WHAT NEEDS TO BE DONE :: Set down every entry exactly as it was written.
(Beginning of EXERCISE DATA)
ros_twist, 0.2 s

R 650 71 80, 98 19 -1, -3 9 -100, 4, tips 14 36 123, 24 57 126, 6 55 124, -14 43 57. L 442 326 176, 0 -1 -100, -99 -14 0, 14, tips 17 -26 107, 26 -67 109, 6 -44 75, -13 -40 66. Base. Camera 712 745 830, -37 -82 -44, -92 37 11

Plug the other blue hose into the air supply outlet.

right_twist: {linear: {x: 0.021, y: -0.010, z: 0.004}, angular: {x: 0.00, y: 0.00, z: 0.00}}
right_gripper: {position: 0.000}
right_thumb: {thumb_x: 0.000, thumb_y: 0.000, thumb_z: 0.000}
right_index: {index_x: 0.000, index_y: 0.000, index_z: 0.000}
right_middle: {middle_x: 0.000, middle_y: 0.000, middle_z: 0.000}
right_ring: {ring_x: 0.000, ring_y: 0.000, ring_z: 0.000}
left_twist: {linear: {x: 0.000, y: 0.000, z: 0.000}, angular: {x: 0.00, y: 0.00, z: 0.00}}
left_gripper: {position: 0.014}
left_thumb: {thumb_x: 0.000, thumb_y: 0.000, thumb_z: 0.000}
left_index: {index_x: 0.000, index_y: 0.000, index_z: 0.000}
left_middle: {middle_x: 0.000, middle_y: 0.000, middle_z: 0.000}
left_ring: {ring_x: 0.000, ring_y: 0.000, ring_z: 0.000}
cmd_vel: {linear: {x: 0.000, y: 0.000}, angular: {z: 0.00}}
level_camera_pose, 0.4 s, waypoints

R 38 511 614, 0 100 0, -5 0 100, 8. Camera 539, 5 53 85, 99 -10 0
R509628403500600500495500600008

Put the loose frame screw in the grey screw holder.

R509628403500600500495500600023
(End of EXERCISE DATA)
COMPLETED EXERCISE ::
ros_twist, 0.2 s

R 650 71 80, 98 19 -1, -3 9 -100, 4, tips 14 36 123, 24 57 126, 6 55 124, -14 43 57. L 442 326 176, 0 -1 -100, -99 -14 0, 14, tips 17 -26 107, 26 -67 109, 6 -44 75, -13 -40 66. Base. Camera 712 745 830, -37 -82 -44, -92 37 11

Plug the other blue hose into the air supply outlet.

right_twist: {linear: {x: 0.021, y: -0.010, z: 0.004}, angular: {x: 0.00, y: 0.00, z: 0.00}}
right_gripper: {position: 0.000}
right_thumb: {thumb_x: 0.000, thumb_y: 0.000, thumb_z: 0.000}
right_index: {index_x: 0.000, index_y: 0.000, index_z: 0.000}
right_middle: {middle_x: 0.000, middle_y: 0.000, middle_z: 0.000}
right_ring: {ring_x: 0.000, ring_y: 0.000, ring_z: 0.000}
left_twist: {linear: {x: 0.000, y: 0.000, z: 0.000}, angular: {x: 0.00, y: 0.00, z: 0.00}}
left_gripper: {position: 0.014}
left_thumb: {thumb_x: 0.000, thumb_y: 0.000, thumb_z: 0.000}
left_index: {index_x: 0.000, index_y: 0.000, index_z: 0.000}
left_middle: {middle_x: 0.000, middle_y: 0.000, middle_z: 0.000}
left_ring: {ring_x: 0.000, ring_y: 0.000, ring_z: 0.000}
cmd_vel: {linear: {x: 0.000, y: 0.000}, angular: {z: 0.00}}
level_camera_pose, 0.4 s, waypoints

R 38 511 614, 0 100 0, -5 0 100, 8. Camera 539, 5 53 85, 99 -10 0
R509628403500600500495500600008

Put the loose frame screw in the grey screw holder.

R509628403500600500495500600023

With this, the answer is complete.